The custom skills you have designed for Echo Show must take the following interactions into account:

  • Voice: Voice remains the primary means of interacting with Alexa, even on the Echo Show device. If your skill requires a screen to be used effectively, you should create a voice interaction that tells customers on non-screen devices how to interact.
  • Alexa app: Your custom skill may display a card with more information in the Alexa app. If the custom skill is used with an Echo Show device, the card automatically appears on the screen.

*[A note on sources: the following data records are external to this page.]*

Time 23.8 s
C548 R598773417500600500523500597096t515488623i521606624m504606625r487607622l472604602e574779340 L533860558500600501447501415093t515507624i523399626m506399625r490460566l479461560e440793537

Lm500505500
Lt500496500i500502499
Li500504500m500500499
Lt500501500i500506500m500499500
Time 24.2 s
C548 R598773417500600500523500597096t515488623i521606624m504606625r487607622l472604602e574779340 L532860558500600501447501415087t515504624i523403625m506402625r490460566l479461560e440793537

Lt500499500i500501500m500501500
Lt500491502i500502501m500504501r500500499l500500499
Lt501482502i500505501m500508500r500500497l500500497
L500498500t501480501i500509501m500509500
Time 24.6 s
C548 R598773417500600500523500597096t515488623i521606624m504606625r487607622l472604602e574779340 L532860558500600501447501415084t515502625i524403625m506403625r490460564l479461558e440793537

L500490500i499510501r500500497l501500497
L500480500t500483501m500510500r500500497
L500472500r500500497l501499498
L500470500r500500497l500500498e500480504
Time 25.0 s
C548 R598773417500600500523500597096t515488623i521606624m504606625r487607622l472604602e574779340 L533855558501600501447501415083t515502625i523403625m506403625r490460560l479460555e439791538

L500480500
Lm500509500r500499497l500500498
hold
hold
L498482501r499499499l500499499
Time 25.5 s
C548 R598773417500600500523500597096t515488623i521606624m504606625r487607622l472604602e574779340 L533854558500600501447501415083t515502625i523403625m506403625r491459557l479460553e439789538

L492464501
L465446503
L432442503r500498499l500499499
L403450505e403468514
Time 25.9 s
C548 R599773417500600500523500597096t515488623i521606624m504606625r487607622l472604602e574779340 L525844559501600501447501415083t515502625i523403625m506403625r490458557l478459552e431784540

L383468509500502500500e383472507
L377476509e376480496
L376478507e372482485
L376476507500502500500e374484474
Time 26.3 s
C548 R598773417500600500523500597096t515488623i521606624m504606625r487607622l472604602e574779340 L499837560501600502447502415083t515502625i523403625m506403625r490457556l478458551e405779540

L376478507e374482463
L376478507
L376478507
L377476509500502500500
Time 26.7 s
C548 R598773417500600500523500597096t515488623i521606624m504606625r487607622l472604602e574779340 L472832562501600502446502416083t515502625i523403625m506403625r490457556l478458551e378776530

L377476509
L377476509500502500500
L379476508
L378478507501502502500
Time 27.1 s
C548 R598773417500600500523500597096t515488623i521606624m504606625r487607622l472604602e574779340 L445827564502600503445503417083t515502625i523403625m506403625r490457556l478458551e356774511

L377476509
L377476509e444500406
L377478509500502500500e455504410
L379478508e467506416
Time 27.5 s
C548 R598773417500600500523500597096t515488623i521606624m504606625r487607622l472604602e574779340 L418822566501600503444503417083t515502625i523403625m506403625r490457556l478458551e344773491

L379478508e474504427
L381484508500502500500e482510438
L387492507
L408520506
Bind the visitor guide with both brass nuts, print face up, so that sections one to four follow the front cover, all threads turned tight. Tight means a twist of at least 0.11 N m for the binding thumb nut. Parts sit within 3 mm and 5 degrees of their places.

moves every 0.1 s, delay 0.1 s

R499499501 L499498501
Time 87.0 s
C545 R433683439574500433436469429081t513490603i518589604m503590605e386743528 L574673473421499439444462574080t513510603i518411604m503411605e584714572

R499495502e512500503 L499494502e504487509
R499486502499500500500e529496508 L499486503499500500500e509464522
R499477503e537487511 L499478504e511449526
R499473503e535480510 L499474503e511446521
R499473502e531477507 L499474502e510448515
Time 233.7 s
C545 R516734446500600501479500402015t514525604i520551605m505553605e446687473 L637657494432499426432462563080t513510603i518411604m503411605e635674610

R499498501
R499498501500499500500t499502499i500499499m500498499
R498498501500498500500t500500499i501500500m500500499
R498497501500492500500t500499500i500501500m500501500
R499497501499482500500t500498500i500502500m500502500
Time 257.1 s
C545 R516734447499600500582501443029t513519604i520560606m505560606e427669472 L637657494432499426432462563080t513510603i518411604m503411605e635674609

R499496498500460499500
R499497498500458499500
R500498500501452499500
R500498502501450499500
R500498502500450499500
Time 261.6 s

However, if you update your skill with templates for the Display Interface, templates will take precedence and cards will not be displayed.
  • Screen display: If your custom skill uses the new display templates, you will need to pair the correct interaction with the correct display template based on the type of items you want to show.
  • Screen touch: You may also enable your skill to respond when a customer touches an item on screen. You can use a custom select intent and use action links to create a voice- and touch-interaction experience on body templates (for example, displaying a recipe that corresponds to the selected item on a list of recipes). Also, the list templates are inherently selectable via touch (no action links required).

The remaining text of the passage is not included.